Culture is such a polished word. It can hold vision, values, and enough ambiguity to keep an entire leadership team speaking confidently while meaning slightly different things.
A quick orientation for anyone just joining the series: when I mention culture, I mean the polished version of themselves that organizations present, the stated version. But CLIMATE is what you actually have.
It’s the day-to-day experience people meet when work begins. The signals about what gets rewarded, what feels safe/risky, and how things really operate once everyone stops admiring the values slide.
That is why I do not find climate especially mysterious. It tends to reveal itself quickly, and with very little concern for subtlety.

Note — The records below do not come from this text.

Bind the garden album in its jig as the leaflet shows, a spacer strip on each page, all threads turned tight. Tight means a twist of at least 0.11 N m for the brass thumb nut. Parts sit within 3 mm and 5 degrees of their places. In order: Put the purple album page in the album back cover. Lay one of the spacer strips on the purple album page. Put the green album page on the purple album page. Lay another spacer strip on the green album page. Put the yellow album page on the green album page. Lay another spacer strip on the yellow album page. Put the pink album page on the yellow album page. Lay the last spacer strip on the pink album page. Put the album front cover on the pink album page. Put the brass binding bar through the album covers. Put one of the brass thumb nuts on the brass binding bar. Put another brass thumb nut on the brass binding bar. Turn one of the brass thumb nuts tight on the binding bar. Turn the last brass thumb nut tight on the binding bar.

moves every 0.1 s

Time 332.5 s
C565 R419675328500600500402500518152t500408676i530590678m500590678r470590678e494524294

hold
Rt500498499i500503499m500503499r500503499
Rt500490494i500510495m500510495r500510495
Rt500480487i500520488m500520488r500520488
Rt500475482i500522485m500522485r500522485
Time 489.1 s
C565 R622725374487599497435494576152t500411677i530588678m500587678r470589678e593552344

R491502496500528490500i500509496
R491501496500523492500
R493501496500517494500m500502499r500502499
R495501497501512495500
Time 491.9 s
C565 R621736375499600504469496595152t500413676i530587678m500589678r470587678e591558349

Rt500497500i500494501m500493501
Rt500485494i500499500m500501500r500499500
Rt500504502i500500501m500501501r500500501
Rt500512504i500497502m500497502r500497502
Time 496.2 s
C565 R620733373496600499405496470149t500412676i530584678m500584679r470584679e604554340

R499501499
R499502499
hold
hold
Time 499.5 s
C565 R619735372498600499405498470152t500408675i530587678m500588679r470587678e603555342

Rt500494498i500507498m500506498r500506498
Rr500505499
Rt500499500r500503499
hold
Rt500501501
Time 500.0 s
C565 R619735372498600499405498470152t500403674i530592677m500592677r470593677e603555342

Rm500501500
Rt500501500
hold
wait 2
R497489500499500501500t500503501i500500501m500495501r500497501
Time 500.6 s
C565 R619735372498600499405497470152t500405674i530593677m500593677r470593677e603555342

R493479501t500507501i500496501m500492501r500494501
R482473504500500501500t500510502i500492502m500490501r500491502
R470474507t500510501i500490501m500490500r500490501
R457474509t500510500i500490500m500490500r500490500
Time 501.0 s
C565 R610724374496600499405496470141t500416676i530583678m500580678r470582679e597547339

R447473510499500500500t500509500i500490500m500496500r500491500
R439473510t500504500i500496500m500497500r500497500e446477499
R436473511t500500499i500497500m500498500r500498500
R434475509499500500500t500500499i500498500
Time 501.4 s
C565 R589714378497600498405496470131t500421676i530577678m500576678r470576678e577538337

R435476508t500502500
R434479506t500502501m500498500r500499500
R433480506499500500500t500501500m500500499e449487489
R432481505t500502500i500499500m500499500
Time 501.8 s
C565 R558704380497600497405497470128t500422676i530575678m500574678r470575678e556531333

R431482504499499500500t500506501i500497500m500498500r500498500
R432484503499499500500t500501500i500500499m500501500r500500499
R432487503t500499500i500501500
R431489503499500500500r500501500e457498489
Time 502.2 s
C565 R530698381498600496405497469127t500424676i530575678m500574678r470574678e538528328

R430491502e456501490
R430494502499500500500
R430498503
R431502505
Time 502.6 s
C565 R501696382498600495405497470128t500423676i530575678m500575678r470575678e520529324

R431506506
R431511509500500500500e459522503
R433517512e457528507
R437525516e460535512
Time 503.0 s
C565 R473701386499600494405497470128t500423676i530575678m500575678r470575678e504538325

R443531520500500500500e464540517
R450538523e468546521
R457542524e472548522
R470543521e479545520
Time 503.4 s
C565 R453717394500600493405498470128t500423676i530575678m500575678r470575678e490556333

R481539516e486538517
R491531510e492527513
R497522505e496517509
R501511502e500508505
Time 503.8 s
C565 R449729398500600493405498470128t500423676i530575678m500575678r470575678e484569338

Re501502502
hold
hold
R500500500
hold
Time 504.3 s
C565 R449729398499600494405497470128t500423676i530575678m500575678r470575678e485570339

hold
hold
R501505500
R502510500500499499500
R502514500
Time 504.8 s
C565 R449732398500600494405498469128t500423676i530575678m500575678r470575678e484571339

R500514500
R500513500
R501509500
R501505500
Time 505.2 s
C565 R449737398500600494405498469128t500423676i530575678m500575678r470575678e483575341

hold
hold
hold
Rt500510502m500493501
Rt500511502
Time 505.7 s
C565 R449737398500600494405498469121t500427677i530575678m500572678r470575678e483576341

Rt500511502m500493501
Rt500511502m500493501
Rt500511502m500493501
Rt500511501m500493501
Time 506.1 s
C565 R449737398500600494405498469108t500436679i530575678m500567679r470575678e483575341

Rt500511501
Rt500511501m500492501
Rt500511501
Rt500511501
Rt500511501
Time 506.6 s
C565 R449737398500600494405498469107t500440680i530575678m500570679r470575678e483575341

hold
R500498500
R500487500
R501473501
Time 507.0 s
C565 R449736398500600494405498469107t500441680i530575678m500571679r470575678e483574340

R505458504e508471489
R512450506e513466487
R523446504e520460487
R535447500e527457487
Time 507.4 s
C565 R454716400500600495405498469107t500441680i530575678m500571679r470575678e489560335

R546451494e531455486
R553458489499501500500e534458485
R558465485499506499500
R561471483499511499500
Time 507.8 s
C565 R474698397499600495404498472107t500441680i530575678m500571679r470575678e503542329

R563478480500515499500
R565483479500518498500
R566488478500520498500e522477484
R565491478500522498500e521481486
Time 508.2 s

You can see it in the meeting where one person gets heard immediately and another has to present the same idea three times before it is “strategic.” You can see it in what gets funded, delayed, or declared a priority with a level of ceremony that far exceeds the follow-through. You can see it in who gets corrected, who gets protected, and which standards become flexible when the right person is attached to them.
Some of it lives in formal systems. Budget decisions, promotion choices, performance expectations… or quieter patterns that form around them. Who receives grace, gets second chances, or enjoys the kind of organizational patience reserved for software rollouts and senior executives. That said, CLIMATE IS NOT CREATED BY LEADERS ALONE.
Employees shape it too, and pretending otherwise gives away more power than people should.
A team where everyone assumes bad intent, treats every imperfect decision like a true crime series, or spends more energy narrating what is broken than contributing to what could work can sour a climate just as surely as poor leadership. One person who reliably stirs anxiety, resists standards, or turns every bump into a referendum on the organization can drain a room faster than any poster can repair it.
Climate is built through employee behavior as much as policy. Through what people reinforce with their effort, their attention, and their willingness to contribute something other than commentary from the sidelines.
Over time, people learn from the pattern.
They learn whether honesty is useful and whether initiative comes with support. They also learn whether colleagues will help steady the work or turn every challenge into a fresh opportunity for suspicion and friction. That is climate.
Which is why, when people say they want to understand the culture of an organization, I say l nope, do a climate check. Look at the meetings, the budget, and the exceptions. How leaders behave AND how employees behave… especially when things are unclear or frustrating.
Because culture does not exist, and climate is rarely a mystery… its a set of repeated signals teaching everyone how to show up.
So, which speaks loudest in your organization: behavior, systems, or symbols?